What Trump Doesn’t Understand About U.S. History
Many, if not most, U.S. presidents have taken the nation’s history very seriously. A few, most recently John F. Kennedy, have even written thoughtful works of history. So to see President Trump make a mockery of our past, as he did last week at his self-serving conference on American history at the National Archives, where he announced a new commission on “patriotic education,” registers a new low.
Trump knows practically nothing about American history, cares even less and displays his ignorance breezily. He is amazed to learn that Abraham Lincoln was a Republican. (“A lot of people don’t know that.”) He asked Canadian Prime Minister Justin Trudeau, “Didn’t you guys burn down the White House?” Nothing makes the case for overhauling our teaching of basic U.S. history and civics like the 45th president.
Trump describes history as a saga of heroes and villains, good vs. evil, pure and simple.

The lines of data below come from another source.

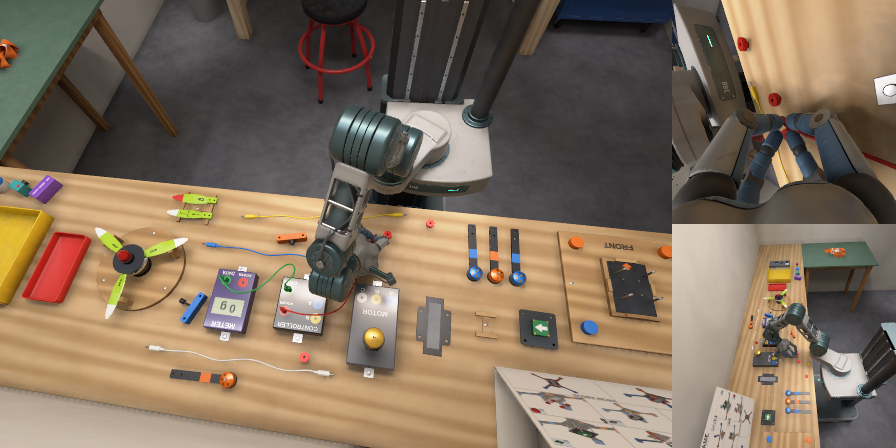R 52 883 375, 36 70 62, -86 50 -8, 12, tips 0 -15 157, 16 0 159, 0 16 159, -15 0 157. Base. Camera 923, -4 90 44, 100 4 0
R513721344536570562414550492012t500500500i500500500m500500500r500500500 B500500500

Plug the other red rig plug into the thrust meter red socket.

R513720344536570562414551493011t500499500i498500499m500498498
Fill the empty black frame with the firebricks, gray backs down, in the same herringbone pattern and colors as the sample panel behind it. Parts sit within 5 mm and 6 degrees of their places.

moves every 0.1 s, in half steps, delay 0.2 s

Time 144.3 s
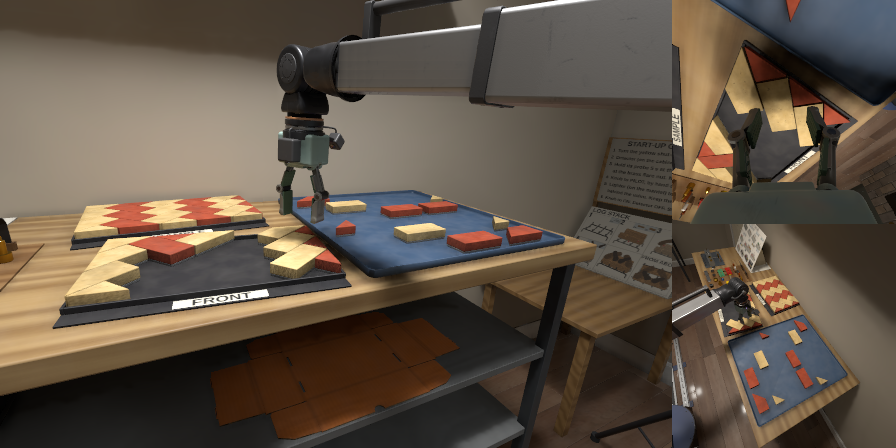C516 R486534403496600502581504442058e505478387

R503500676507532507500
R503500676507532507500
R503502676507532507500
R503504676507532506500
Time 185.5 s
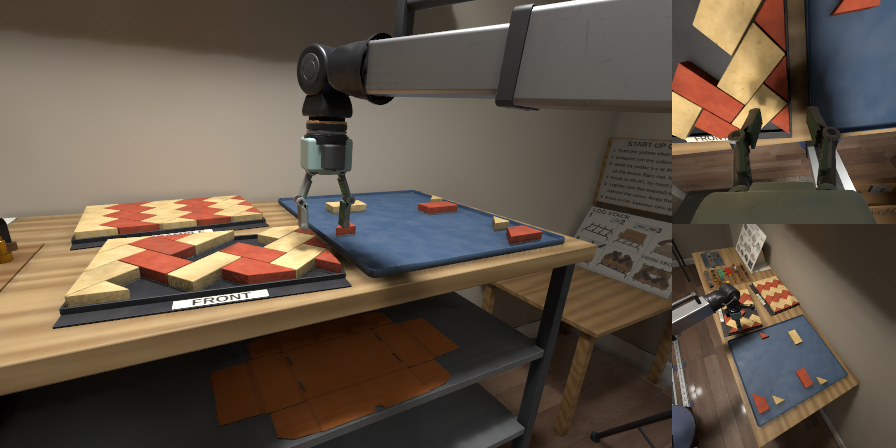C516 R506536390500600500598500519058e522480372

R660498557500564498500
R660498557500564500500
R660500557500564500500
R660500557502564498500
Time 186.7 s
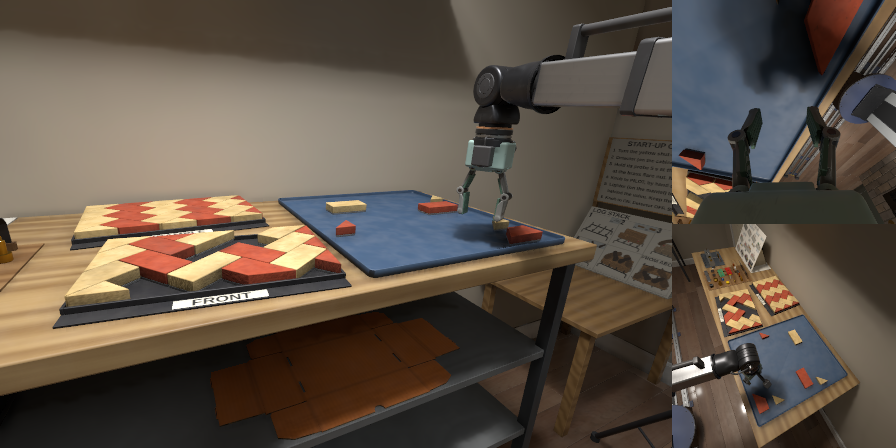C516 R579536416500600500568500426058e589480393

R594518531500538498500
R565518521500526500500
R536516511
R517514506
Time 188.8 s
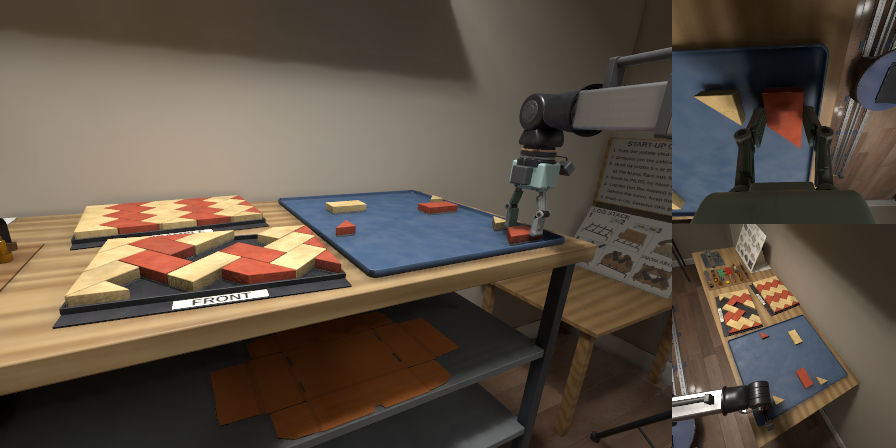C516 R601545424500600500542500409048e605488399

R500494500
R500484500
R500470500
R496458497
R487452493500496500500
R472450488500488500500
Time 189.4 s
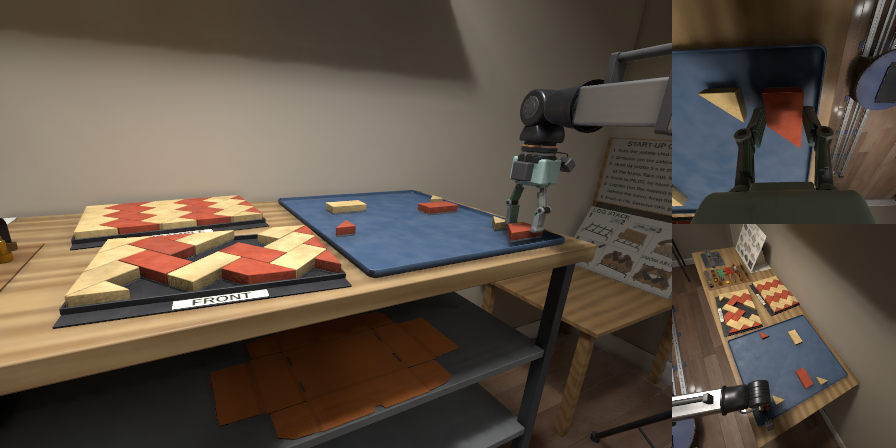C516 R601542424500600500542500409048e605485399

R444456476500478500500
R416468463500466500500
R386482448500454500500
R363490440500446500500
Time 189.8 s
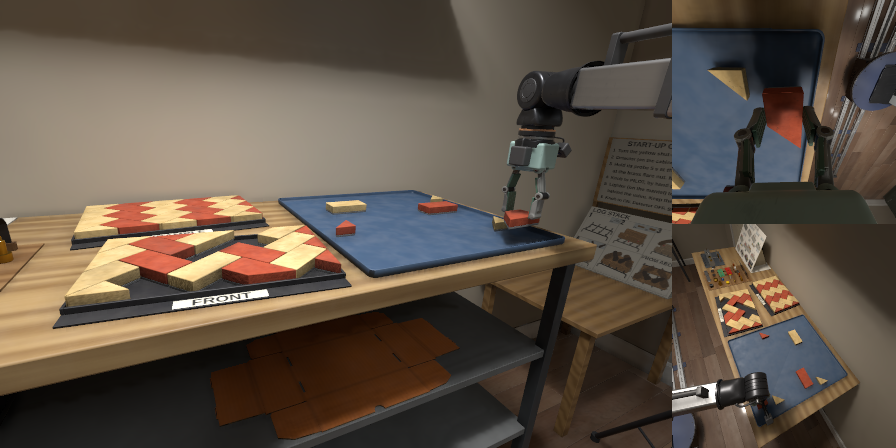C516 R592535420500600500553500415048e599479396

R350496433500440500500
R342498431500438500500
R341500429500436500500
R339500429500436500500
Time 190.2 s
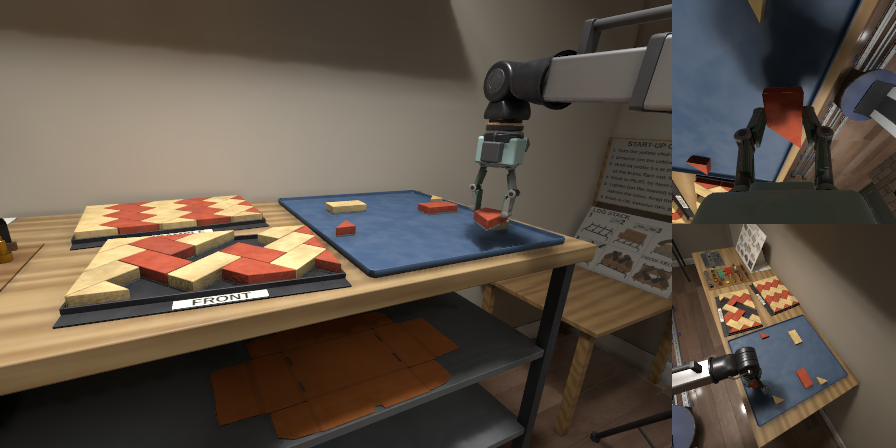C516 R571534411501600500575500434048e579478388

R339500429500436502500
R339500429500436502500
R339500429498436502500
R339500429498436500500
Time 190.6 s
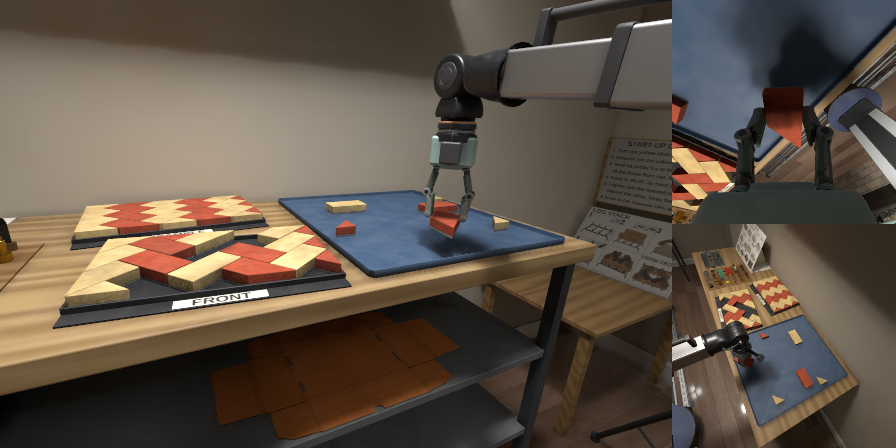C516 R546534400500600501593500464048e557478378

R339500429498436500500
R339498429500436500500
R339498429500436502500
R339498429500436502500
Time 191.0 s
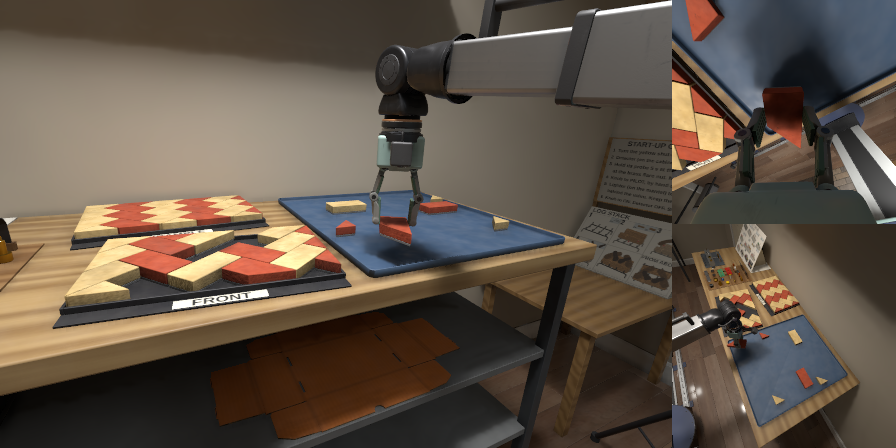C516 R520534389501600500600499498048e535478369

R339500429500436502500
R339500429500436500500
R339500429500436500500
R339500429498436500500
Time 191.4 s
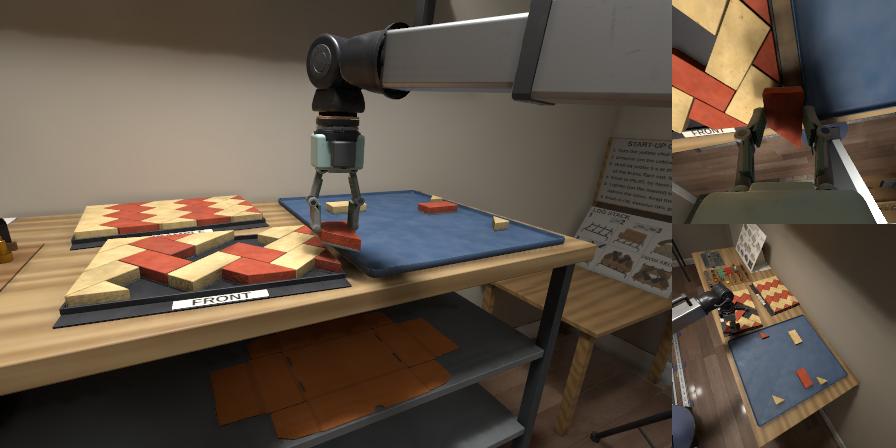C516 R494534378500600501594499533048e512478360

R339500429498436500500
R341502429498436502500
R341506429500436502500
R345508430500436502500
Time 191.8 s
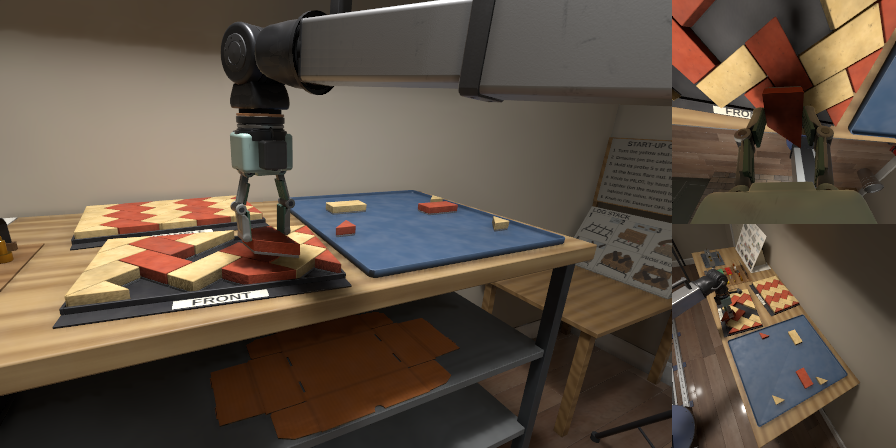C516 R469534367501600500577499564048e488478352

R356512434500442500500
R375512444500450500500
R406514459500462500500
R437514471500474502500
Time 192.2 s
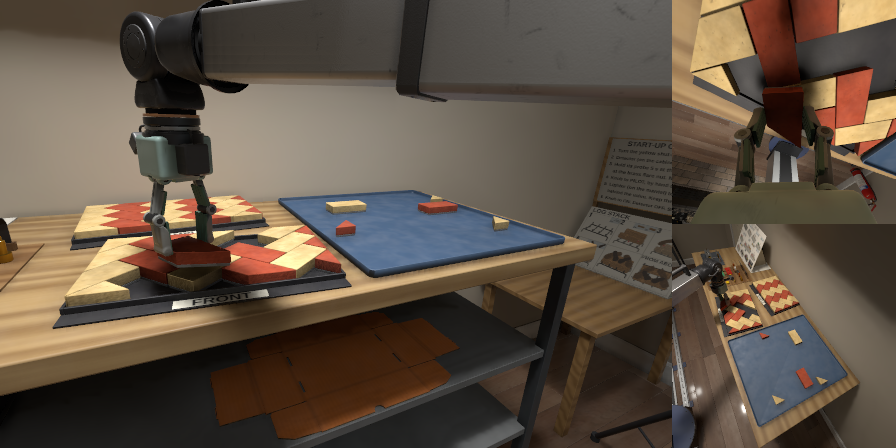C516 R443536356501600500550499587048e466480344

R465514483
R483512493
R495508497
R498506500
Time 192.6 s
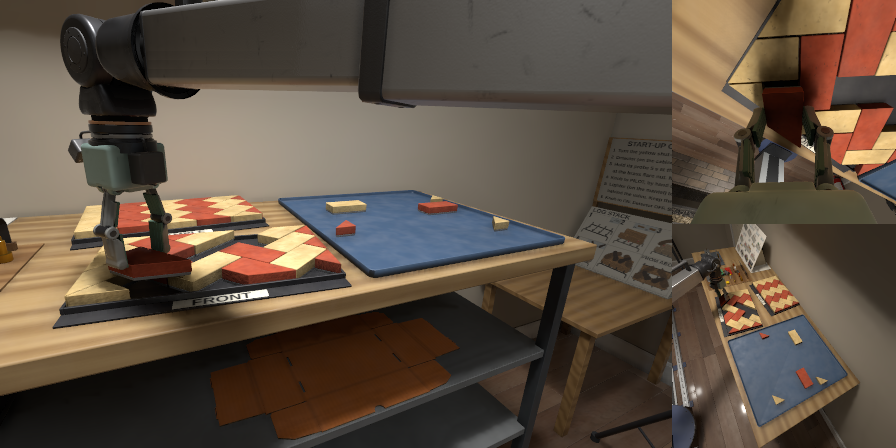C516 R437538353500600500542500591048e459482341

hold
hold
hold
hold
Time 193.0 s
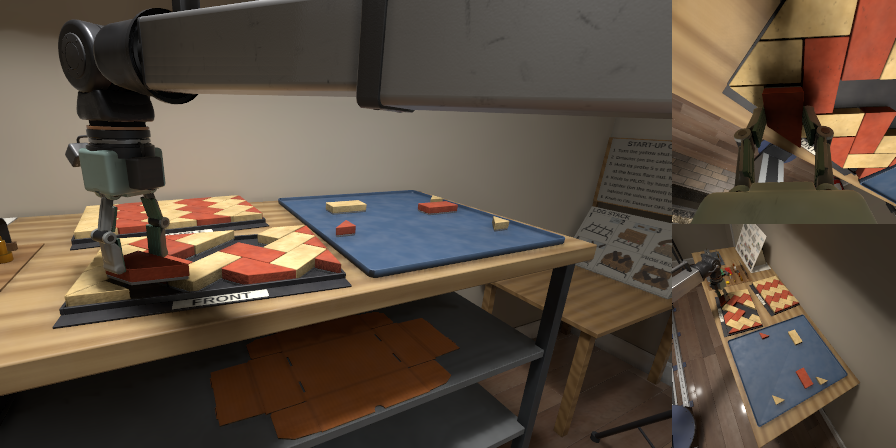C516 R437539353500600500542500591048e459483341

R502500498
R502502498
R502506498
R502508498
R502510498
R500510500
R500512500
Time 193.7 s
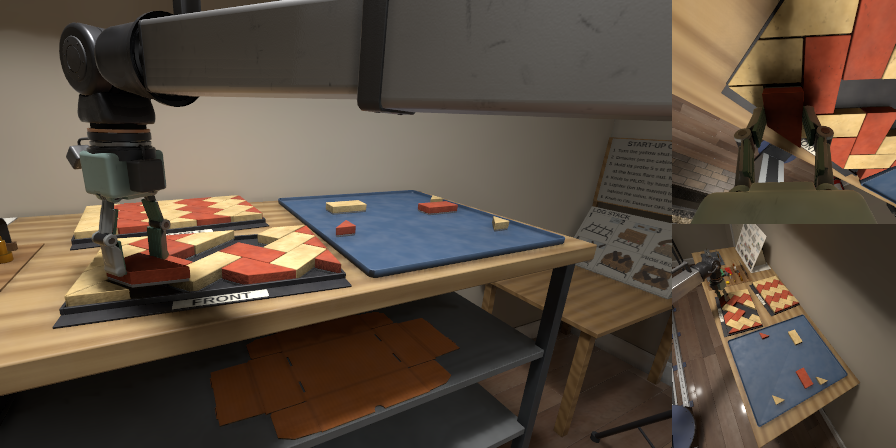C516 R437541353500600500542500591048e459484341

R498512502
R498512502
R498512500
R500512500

The United States is the embodiment of good, “the most exceptional nation in the history of the world,” he said last week, whatever that means. Studying history is supposed to instill love of country. But today, he warns, the good and the love are under attack from evil radical leftists, “aided and abetted by liberal politicians” including, of course, Joe Biden. American history, in short, instructs us to vote for Trump.
Patriotic education, as Trump conjures it, features the stories of exemplary champions, conquerors and explorers — “some of the most incredible people who ever lived,” he extolled at the Archives. It teaches history in the spirit of admiring uplift cultivated at the nation’s founding by George Washington’s first biographer Parson Weems, with little room for complexity or imperfection or tragedy. It is history designed not to enlighten but to build students’ devotion to a land of infinite hope, a nation “where any dream can come true,” where right always triumphs over wrong and where seldom is heard a discouraging word.
None of this has anything to do with history and everything to do with Trump. American government is actually founded on the ambivalent principle that there is good and evil in everyone. “If men were angels,” James Madison wrote, “no government would be necessary.” The Constitution prescribes a system of checks and balances to deter any would-be tyrant, a figure the Framers knew the United States might very well produce.